Tetanus is the result of infection with Clostridium tetani, a spore-forming Gram-positive obligate anaerobe. It was first described by Hippocrates in the 5th century BC.
Spores are found in virtually all soil, particularly soil rich in manure, but also in house dust and both animal and human faeces. Spores can enter even the smallest wound and in anaerobic conditions found in necrotic tissue, active infection or the presence of a foreign body produces tetanospasmin, a powerful exotoxin. This spreads via lymph and blood, and is transported up the nerves, binding irreversibly to neurons, and preventing inhibition of motor reflex responses to sensory stimuli. This results in the characteristic muscle spasms (severe enough to tear muscles, cause long bone fractures or spinal compression fractures) and rigidity.
Incidence and mortality
- It is rare in the UK. In 2007 there were 3 cases notified.

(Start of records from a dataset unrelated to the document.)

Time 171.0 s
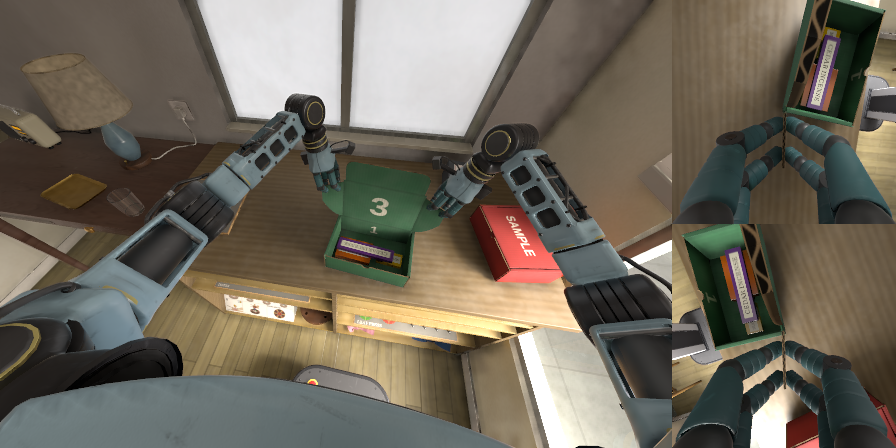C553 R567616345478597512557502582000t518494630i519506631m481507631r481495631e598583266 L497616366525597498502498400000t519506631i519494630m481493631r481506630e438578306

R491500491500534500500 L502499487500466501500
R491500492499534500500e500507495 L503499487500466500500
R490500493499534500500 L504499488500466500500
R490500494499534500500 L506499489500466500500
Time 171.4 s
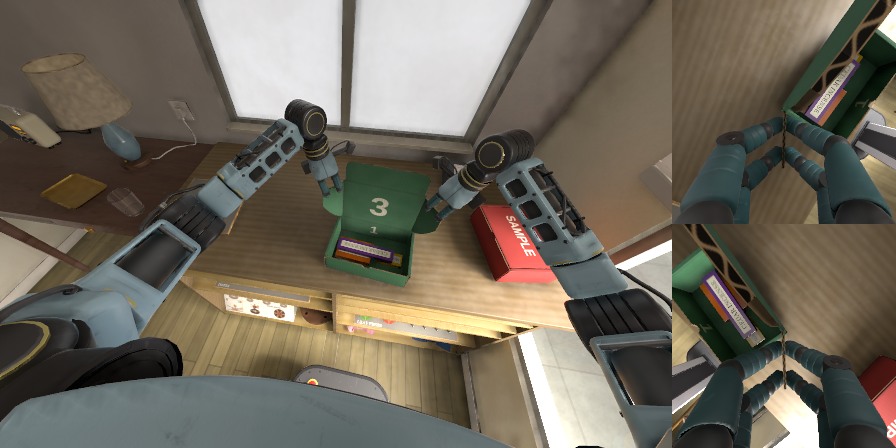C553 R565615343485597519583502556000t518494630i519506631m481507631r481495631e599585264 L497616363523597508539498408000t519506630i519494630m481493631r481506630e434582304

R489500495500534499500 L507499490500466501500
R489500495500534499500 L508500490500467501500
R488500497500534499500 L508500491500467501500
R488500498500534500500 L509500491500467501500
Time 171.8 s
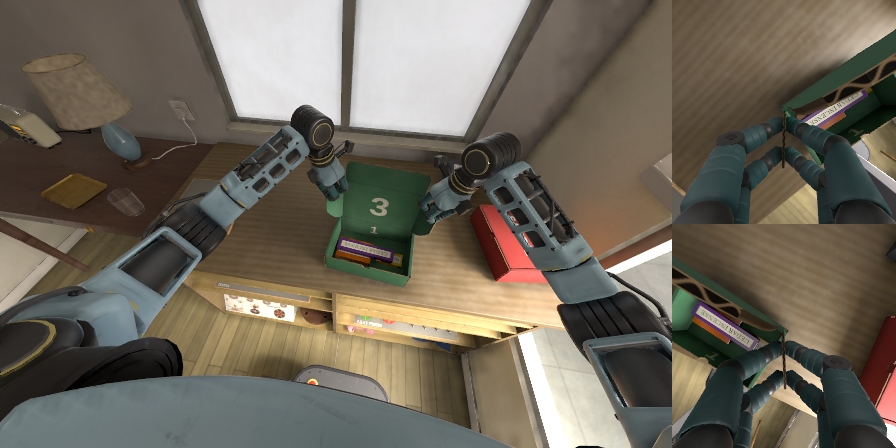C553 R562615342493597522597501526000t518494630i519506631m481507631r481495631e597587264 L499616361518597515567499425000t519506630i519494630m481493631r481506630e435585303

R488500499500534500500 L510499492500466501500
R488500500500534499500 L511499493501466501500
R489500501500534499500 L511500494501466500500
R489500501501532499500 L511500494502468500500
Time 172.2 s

- It is largely a disease of the developing world and the poor, where there is inadequate vaccination, neonatal tetanus causing 23-75% of neonatal deaths. It killed 277,400 people worldwide in 1997.
- Mortality in the untreated is up to 45% (66% in neonates); with treatment is it <10%, the rate in those who have received 1-2 doses of vaccine previously being approximately half that of the unvaccinated.
- Age >60 years, lack of immunisation, poverty, drug addiction.
- Wounds contaminated with garden soil or manure and those caused by rusty metals are particularly dangerous.
- It can also complicate burns, ulcers, gangrene, snakebite, frostbite, otitis media, septic abortion, childbirth.
- It can also occur following IM injections in surgery.
- Tetanus neonatorum is associated with poor obstetric techniques. This is particularly the case with the practice of applying cow dung or clarified butter to the cut surface of the umbilical cord, in both Africa and India.
Incubation period is on average 7 or 8 days but can range from 1 day to 2 months. The shorter the incubation period, the worse the severity. 15-25% of cases show no evidence of recent wounds. Clinically, 3 forms are recognised:
- Generalised tetanus (80%); usually a descending pattern after prodromal fever, malaise and headache:
- Trismus (lockjaw, an associated later feature: risus sardonicus, a grin-like expression from fixed facial muscle spasm)
- Neck stiffness (which may develop into opisthotonus: arched body with hyperextended neck)
- Swallowing difficulties
- Abdominal muscle rigidity
- Muscular spasms (initially reflexive, then spontaneous)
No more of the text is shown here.